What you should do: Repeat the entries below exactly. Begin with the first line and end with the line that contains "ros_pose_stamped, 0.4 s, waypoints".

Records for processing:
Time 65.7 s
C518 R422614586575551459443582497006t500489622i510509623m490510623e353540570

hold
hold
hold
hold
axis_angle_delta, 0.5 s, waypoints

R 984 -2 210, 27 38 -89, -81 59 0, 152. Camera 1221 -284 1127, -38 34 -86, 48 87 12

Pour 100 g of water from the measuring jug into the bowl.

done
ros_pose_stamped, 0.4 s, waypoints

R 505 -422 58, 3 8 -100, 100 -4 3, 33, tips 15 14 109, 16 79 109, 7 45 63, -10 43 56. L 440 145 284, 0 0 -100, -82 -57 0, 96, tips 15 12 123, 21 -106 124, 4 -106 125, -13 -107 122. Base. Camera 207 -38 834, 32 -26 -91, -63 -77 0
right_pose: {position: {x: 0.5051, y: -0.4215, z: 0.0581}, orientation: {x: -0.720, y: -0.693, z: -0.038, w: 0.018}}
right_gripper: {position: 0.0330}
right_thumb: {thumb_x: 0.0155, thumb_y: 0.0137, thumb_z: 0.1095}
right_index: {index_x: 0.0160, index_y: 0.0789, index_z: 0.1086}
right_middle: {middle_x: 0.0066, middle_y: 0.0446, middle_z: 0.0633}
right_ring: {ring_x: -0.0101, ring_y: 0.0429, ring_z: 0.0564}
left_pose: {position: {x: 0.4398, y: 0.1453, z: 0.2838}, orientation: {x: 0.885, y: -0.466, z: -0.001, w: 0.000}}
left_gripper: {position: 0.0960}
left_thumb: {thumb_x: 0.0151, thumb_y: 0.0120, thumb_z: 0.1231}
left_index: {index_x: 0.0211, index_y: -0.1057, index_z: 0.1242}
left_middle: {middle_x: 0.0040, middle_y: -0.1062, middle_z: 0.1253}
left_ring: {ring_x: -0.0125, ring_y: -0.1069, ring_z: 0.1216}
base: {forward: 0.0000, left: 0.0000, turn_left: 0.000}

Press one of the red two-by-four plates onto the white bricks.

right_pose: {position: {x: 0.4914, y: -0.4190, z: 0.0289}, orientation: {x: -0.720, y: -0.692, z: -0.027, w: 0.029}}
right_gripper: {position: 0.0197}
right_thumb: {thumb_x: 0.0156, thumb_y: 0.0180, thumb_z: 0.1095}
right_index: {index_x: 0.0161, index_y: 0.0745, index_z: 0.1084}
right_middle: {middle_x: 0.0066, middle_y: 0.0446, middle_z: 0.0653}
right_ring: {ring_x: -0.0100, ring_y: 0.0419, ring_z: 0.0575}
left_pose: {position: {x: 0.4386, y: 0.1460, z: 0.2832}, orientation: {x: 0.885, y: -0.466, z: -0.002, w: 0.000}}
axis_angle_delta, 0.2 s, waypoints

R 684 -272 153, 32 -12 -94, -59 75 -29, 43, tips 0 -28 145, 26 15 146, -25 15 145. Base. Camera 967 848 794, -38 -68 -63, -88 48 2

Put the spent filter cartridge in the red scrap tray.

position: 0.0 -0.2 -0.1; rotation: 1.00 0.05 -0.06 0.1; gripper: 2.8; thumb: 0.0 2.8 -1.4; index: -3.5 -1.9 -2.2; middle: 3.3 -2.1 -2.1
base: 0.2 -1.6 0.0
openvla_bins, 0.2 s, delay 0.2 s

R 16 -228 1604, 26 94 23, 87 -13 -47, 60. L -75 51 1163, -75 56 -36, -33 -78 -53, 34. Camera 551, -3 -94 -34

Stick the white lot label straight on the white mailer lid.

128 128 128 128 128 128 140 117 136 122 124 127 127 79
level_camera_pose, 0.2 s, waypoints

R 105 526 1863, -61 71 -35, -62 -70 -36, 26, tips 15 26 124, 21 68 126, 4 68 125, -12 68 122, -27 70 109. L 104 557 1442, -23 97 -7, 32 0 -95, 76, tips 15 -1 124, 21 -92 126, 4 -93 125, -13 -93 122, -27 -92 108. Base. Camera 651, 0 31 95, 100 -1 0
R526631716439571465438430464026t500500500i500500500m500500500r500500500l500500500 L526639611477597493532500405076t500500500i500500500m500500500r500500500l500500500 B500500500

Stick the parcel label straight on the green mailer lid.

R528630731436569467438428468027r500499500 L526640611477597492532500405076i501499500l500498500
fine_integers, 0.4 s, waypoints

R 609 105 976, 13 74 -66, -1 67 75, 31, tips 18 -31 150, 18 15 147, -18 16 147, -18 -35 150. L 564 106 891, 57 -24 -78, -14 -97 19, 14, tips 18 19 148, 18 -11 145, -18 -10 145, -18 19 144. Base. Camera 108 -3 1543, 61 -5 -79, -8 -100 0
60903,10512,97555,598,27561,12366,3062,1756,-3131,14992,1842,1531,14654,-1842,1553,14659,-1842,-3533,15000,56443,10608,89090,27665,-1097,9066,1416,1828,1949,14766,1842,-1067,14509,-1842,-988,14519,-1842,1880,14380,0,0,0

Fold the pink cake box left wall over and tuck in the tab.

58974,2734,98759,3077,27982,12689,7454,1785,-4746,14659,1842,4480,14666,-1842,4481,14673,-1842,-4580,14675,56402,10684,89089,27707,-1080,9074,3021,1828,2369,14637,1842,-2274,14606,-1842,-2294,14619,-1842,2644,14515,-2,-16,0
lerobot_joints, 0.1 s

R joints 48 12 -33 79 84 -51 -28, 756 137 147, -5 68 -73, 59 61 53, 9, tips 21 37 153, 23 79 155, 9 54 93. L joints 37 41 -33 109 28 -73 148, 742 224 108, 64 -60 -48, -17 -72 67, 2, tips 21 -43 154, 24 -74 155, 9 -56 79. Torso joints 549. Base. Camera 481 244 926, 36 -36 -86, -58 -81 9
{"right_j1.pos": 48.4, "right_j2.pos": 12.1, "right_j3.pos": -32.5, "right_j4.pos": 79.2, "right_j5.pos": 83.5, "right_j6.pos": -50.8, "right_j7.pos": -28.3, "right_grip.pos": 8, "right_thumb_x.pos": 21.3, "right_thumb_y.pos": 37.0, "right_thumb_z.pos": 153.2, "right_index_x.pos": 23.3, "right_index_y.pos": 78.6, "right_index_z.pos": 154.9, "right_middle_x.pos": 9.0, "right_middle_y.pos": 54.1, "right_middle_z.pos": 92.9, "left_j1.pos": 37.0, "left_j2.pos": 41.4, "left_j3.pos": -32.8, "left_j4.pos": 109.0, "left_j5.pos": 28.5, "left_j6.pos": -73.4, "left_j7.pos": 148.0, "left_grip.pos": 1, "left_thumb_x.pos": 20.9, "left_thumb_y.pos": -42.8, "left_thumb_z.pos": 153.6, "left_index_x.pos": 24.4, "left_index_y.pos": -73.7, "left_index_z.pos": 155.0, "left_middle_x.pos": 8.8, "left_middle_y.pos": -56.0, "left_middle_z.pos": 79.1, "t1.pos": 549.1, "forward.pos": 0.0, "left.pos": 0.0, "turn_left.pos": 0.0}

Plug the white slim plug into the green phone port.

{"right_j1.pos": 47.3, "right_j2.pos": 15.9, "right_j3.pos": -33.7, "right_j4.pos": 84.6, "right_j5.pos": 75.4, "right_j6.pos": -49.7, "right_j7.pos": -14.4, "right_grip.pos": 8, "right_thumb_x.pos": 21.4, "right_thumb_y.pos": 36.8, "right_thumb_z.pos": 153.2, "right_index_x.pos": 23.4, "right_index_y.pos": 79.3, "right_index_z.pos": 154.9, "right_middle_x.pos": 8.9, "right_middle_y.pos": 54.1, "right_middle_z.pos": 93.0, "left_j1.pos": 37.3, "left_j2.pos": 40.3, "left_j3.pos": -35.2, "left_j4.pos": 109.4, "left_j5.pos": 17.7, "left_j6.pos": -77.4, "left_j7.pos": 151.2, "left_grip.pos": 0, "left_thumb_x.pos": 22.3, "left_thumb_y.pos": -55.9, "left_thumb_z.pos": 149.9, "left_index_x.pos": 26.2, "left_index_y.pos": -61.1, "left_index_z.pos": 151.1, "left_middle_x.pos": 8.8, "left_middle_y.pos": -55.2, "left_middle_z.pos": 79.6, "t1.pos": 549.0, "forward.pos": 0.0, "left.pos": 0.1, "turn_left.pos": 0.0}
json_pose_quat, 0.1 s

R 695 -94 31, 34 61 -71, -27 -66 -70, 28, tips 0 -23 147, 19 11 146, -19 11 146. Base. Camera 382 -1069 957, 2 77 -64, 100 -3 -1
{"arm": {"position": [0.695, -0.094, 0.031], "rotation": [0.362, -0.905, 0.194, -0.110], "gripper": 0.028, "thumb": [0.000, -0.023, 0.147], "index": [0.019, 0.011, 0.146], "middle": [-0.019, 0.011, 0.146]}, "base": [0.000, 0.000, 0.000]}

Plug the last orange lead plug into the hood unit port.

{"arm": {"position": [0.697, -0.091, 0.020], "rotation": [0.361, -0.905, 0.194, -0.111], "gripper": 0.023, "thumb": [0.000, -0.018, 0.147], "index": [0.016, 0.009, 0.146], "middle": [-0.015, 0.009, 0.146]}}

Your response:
Time 65.7 s
C518 R422614586575551459443582497006t500489622i510509623m490510623e353540570

hold
hold
hold
hold
axis_angle_delta, 0.5 s, waypoints

R 984 -2 210, 27 38 -89, -81 59 0, 152. Camera 1221 -284 1127, -38 34 -86, 48 87 12

Pour 100 g of water from the measuring jug into the bowl.

done
ros_pose_stamped, 0.4 s, waypoints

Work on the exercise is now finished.